Antivenin & Snakes!

 Slice, a diamond back rattlesnake, slithers around an open area just feet away from me. He’s much longer and faster than a water moccassin and his bite is much faster and more painful. 

Working on my story on Antivenin and how it’s created brought up many surprising pieces of information and opportunities that I never thought I would have. The journey began with contacting several different people in regards to antivenin (or anti-venom – they are used interchangeably).

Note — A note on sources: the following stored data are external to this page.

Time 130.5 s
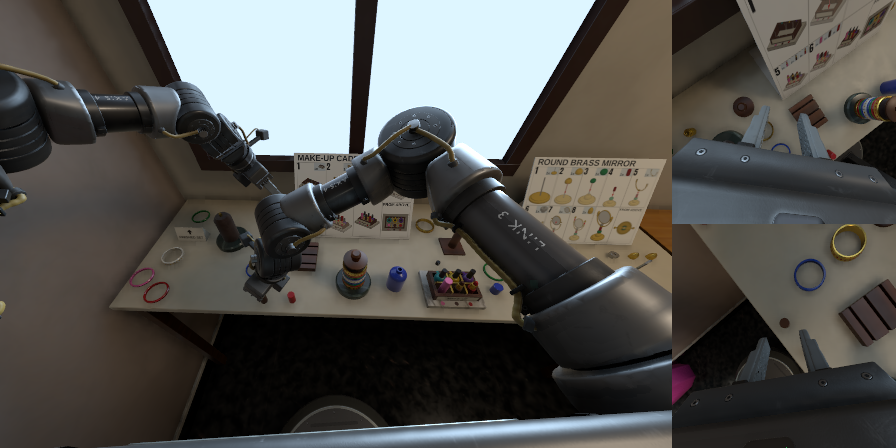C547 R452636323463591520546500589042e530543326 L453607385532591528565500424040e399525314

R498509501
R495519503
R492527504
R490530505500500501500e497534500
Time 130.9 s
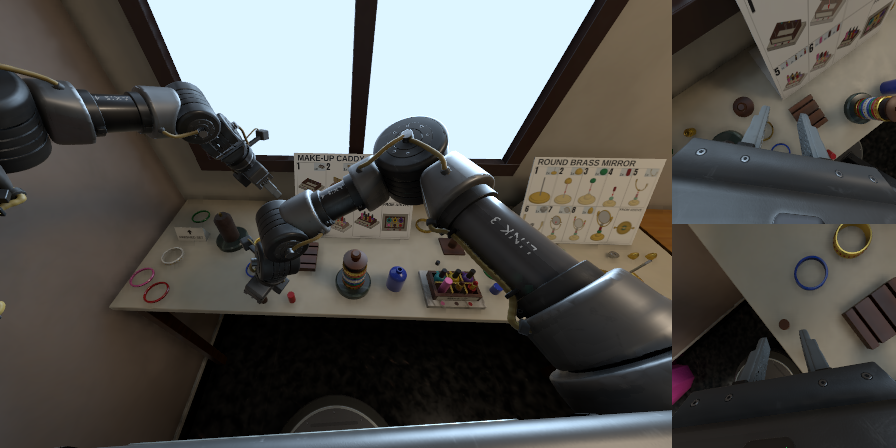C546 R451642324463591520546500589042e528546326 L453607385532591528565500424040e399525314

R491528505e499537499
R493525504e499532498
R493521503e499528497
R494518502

This seemed easy enough, but the thing about journalism is that you don’t always get what you ask for. My two top choices for experts on this story included a professor at the university as well as the head of the Miami Dade Venom Research crew.

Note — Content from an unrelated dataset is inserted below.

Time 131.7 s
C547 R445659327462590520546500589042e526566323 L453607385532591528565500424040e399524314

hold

Unfortunately, time, knowledge, and PR got in the way and I had to improvise. It’s always surprising when you choose an expert who doesn’t know much about how something is made, but rather how it is used which happened to be the case with my original choices. Instead, I chose to do research on my own and realized that antivenin wasn’t the cure that people thought it was. As a doctor put in during our interview “It’s not the cure all be all.” Antivenin was really a form of a vaccine that helped boost your antibodies in fighting the venom.

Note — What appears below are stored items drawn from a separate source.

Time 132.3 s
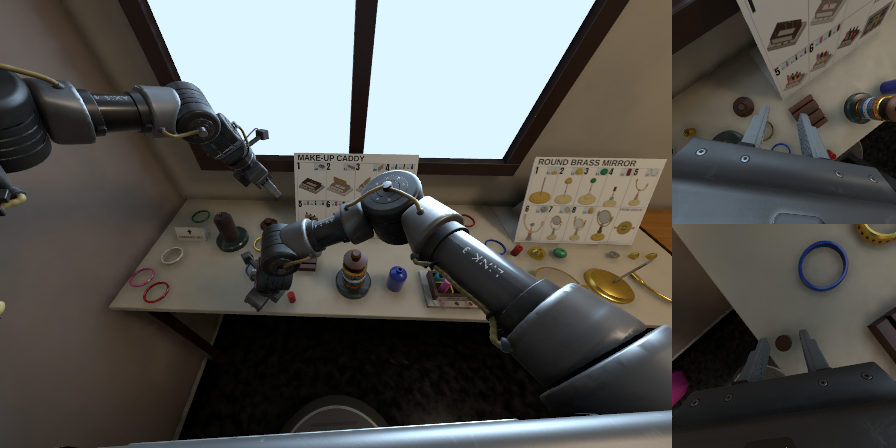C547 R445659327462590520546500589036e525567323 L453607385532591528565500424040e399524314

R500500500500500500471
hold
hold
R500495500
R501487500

With knowledge in hand, I then decided to visit the local zoo to get first hand experience with the snakes as well as get an idea for just what I was dealing with. Two of Florida’s most venomous snakes, the rattlesnake and moccasin, were there and I found out that despite what people think, not all facilities are equipped with antivenin.


No Antivenin on hand means that a bite from “Slice” could mean the different between life and death.
Surprisingly, most hospitals and zoo’s don’t have it at all and it’s in short stock not because the snakes are disappearing, but because it’s expensive and dangerous to make anti-venom. On top of that, it takes a lot of venom to create just a pint of anti-venom… Talk about wow.

Working on this story has been fun, enlightening, and slightly dangerous, but it has been totally worth it and I wouldn’t trade the experience for anything.

The water moccasin “Rossco”, pictured above, was only about a foot (or less) away from me while zookeepers talked about how deadly it was.